The original background score of Garudan, composed by Yuvan Shankar Raja, was officially released by Think Music on 12 July 2024. Volume 2 was released on 27 August 2024.

| No. | Title | Length |
|---|---|---|
| 1. | "Garudan Title" | 0:58 |
| 2. | "3 Friends Intro" | 2:54 |
| 3. | "Aadhi Forest Entry" | 1:10 |
| 4. | "Aadhi & Wife Discussion" | 0:50 |
| 5. | "Aadhi Gets To Know About Karna" | 0:52 |
| 6. | "Aadhi Handing Over Pattayam" | 1:18 |
| 7. | "Aadhi Murder Plan" | 0:40 |
| 8. | "Aadhi Murder Scene" | 5:11 |
| 9. | "Aadhi Murder Setup" | 2:25 |
| 10. | "Almirah Fall" | 0:22 |
| 11. | "Apatha Theme" | 0:11 |
| 12. | "Appatha's Confusion" | 0:54 |
| 13. | "Arrival Of Gold" | 1:41 |
| 14. | "Chokkan About His Love" | 0:51 |
| 15. | "Chokkan At Hospital" | 1:57 |
| 16. | "Chokkan Diving Into The Well" | 1:08 |
| 17. | "Chokkan Finds Aadhi" | 1:59 |
| 18. | "Chokkan Intro" | 0:30 |
| 19. | "Chokkan Love Theme 1" | 1:26 |
| 20. | "Chokkan Love Theme 2" | 0:36 |
| 21. | "Chokkan Love Theme 3" | 0:21 |
| 22. | "Chokkan Murder's Theatre kaaran" | 5:20 |
| 23. | "Chokkan Temple Trustee" | 0:18 |
| 24. | "Chokkan's Apology" | 1:11 |
| 25. | "Chokkan's Fun" | 0:13 |
| 26. | "Chokkan's Rage" | 2:18 |
| 27. | "Chokkan's Regret" | 1:18 |
| 28. | "Chokkan's Trust" | 0:22 |
| 29. | "Election Setup" | 0:42 |
| 30. | "Garudan Rap Theme" | 3:18 |
| 31. | "Karuna & Theatre Kaaran Discussion" | 0:48 |
| 32. | "Karuna & Wife Discussion" | 0:48 |
| 33. | "Karuna Arrest" | 1:28 |
| 34. | "Karuna Leaving Police Station" | 0:40 |
| 35. | "Karuna's Theme" | 3:50 |
| 36. | "Mann Theme" | 1:05 |
| 37. | "Minister Intro" | 2:51 |
| 38. | "Parveen's Issue" | 1:12 |
| 39. | "Pattayam Deal With Minister" | 1:28 |
| 40. | "Pattayam Transporting" | 4:21 |
| 41. | "Pen Theme" | 0:20 |
| 42. | "Police Emotion" | 0:29 |
| 43. | "Police Spying" | 0:33 |
| 44. | "Ponn Theme" | 0:46 |
| 45. | "Temple Argument" | 1:31 |
| 46. | "Temple Fight" | 5:13 |
| 47. | "Temple Gold Missing" | 1:43 |
| 48. | "Theatre Kaaran Deal" | 0:52 |
| 49. | "Theatre Kaaran Intro" | 2:17 |
| 50. | "Climax Fight" | 6:39 |
| Total length: |  | 82:08 |

== Release ==
Garudan was released worldwide on 31 May 2024 in theatres.

=== Home media===
Garudan began streaming on Amazon Prime Video from 3 July 2024.

== Reception ==
=== Critical response ===
Garudan received positive reviews from critics, who praised the lead cast performances (especially Soori, Sasikumar, Mukundan), Yuvan's background score and Senthilkumar's screenplay and direction.

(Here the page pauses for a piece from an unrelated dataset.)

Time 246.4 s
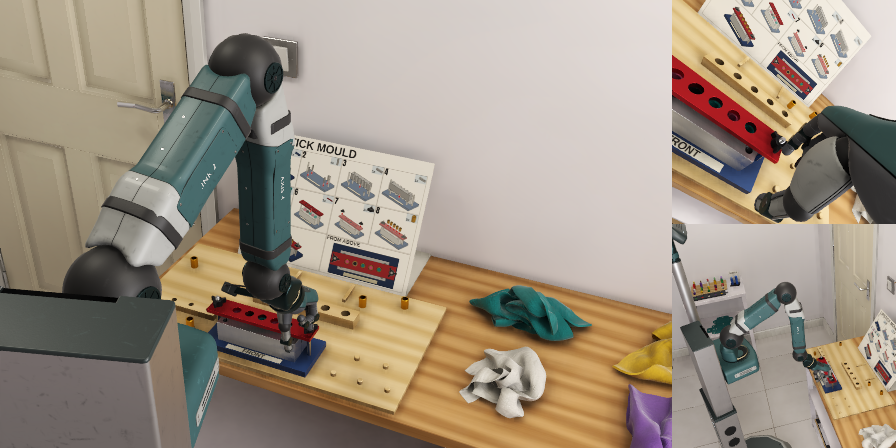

Abhinav Subramanian of The Times of India rated 3.5/5 stars and noted that "Garuden will appeal to those who like an emotional rural action flick." Writing for OTTPlay, Anusha Sundar rated the film 3/5 with praise for Soori's performance noting "Garudan is a solid film that perfectly suits Soori as a follow-up, after playing the lead in Viduthalai." In his review for The Hindu, Gopinath Rajendran praised the film writing,"With a neatly woven script that has enough brawn to overcome its minor shortcomings, director RS Durai Senthilkumar makes a splendid comeback with this raw and intense rural drama." In his review for The Indian Express, Kirubakhar Purushottaman praised the writing of Vetrimaaran, Senthilkumar's direction and Soori's performance. Writing for Cinema Express, Sudhir Srinivasan remarked, "Soori, like he did in Viduthalai Part 1, fills up the character with so much innocence, and this means that when he does fight back, when he even utters a word of protest, it feels heroic, for this isn’t a man enjoying his heroism."